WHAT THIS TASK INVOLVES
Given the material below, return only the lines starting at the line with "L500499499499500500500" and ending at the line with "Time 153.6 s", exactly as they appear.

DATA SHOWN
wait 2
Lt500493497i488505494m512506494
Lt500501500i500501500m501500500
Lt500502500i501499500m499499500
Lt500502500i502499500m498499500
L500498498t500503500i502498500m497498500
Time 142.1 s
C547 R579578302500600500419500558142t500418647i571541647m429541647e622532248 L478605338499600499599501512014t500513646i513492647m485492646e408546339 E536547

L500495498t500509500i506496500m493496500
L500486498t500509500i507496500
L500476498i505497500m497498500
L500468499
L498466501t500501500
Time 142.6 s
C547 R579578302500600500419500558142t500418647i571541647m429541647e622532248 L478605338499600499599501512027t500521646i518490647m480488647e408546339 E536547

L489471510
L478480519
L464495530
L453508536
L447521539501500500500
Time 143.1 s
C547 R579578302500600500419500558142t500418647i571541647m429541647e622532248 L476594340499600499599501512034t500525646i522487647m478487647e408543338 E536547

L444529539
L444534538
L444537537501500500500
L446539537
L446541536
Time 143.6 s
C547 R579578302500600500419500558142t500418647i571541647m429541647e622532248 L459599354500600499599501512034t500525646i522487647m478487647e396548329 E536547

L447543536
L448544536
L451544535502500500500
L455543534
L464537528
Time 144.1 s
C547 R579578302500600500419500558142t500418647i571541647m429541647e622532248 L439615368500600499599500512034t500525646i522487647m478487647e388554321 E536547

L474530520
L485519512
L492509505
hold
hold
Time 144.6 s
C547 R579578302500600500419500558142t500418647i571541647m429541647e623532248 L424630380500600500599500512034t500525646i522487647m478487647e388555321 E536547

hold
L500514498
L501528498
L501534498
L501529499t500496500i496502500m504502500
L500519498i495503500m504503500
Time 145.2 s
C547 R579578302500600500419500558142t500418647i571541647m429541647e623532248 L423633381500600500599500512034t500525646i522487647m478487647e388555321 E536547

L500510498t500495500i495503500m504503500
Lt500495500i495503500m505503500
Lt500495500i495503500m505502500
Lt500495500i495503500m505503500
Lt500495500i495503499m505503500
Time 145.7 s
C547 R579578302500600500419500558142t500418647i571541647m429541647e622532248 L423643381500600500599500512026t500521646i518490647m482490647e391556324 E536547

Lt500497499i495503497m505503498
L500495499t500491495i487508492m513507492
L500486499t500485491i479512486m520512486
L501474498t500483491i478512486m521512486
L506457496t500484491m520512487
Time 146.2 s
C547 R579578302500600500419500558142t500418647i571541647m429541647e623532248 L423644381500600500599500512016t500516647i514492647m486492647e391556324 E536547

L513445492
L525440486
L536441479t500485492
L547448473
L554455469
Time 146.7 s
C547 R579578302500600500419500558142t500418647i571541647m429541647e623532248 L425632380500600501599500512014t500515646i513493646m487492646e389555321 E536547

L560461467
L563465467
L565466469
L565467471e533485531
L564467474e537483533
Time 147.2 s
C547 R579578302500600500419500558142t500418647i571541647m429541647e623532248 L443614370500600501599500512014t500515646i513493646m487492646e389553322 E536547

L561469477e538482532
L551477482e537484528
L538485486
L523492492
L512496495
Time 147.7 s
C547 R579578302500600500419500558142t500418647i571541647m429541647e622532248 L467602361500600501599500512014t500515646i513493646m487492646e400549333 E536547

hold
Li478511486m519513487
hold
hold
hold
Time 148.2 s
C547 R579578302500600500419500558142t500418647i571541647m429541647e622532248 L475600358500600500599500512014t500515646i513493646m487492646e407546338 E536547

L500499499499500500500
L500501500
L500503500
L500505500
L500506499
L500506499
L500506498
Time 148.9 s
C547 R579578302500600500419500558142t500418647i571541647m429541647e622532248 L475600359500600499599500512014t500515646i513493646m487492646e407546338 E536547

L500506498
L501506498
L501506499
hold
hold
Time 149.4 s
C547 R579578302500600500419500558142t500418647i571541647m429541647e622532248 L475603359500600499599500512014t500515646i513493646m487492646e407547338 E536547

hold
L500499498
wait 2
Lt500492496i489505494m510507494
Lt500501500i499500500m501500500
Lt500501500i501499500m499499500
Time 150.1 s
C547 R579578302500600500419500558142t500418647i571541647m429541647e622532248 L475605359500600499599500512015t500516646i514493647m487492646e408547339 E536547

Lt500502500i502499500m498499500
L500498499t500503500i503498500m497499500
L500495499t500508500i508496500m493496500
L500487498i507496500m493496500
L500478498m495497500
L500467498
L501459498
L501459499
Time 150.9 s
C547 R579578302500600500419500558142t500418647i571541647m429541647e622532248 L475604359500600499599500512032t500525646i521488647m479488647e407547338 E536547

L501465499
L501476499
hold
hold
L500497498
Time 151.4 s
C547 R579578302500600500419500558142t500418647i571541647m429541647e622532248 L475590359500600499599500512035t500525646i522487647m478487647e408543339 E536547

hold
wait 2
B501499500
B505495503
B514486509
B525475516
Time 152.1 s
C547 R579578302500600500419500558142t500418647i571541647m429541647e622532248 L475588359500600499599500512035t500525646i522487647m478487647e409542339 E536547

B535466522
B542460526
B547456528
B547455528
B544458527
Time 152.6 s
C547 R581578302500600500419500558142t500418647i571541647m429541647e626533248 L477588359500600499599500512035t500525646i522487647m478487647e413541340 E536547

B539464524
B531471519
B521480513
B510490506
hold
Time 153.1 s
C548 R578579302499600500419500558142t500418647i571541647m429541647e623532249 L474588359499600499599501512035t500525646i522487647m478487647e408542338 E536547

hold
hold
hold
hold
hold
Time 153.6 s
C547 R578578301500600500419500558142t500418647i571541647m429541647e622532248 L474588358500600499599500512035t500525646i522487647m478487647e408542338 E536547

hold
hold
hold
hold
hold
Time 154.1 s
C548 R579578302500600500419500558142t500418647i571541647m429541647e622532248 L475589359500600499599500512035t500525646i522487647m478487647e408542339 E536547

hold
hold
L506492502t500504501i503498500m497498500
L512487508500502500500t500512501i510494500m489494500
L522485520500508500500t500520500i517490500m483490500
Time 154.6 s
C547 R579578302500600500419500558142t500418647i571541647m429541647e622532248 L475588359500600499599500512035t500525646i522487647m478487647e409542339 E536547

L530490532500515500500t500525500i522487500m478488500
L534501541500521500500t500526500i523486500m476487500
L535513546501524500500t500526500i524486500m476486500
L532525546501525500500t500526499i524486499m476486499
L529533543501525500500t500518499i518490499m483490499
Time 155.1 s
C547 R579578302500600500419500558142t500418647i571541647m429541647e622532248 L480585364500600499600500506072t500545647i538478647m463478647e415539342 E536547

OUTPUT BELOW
L500499499499500500500
L500501500
L500503500
L500505500
L500506499
L500506499
L500506498
Time 148.9 s
C547 R579578302500600500419500558142t500418647i571541647m429541647e622532248 L475600359500600499599500512014t500515646i513493646m487492646e407546338 E536547

L500506498
L501506498
L501506499
hold
hold
Time 149.4 s
C547 R579578302500600500419500558142t500418647i571541647m429541647e622532248 L475603359500600499599500512014t500515646i513493646m487492646e407547338 E536547

hold
L500499498
wait 2
Lt500492496i489505494m510507494
Lt500501500i499500500m501500500
Lt500501500i501499500m499499500
Time 150.1 s
C547 R579578302500600500419500558142t500418647i571541647m429541647e622532248 L475605359500600499599500512015t500516646i514493647m487492646e408547339 E536547

Lt500502500i502499500m498499500
L500498499t500503500i503498500m497499500
L500495499t500508500i508496500m493496500
L500487498i507496500m493496500
L500478498m495497500
L500467498
L501459498
L501459499
Time 150.9 s
C547 R579578302500600500419500558142t500418647i571541647m429541647e622532248 L475604359500600499599500512032t500525646i521488647m479488647e407547338 E536547

L501465499
L501476499
hold
hold
L500497498
Time 151.4 s
C547 R579578302500600500419500558142t500418647i571541647m429541647e622532248 L475590359500600499599500512035t500525646i522487647m478487647e408543339 E536547

hold
wait 2
B501499500
B505495503
B514486509
B525475516
Time 152.1 s
C547 R579578302500600500419500558142t500418647i571541647m429541647e622532248 L475588359500600499599500512035t500525646i522487647m478487647e409542339 E536547

B535466522
B542460526
B547456528
B547455528
B544458527
Time 152.6 s
C547 R581578302500600500419500558142t500418647i571541647m429541647e626533248 L477588359500600499599500512035t500525646i522487647m478487647e413541340 E536547

B539464524
B531471519
B521480513
B510490506
hold
Time 153.1 s
C548 R578579302499600500419500558142t500418647i571541647m429541647e623532249 L474588359499600499599501512035t500525646i522487647m478487647e408542338 E536547

hold
hold
hold
hold
hold
Time 153.6 s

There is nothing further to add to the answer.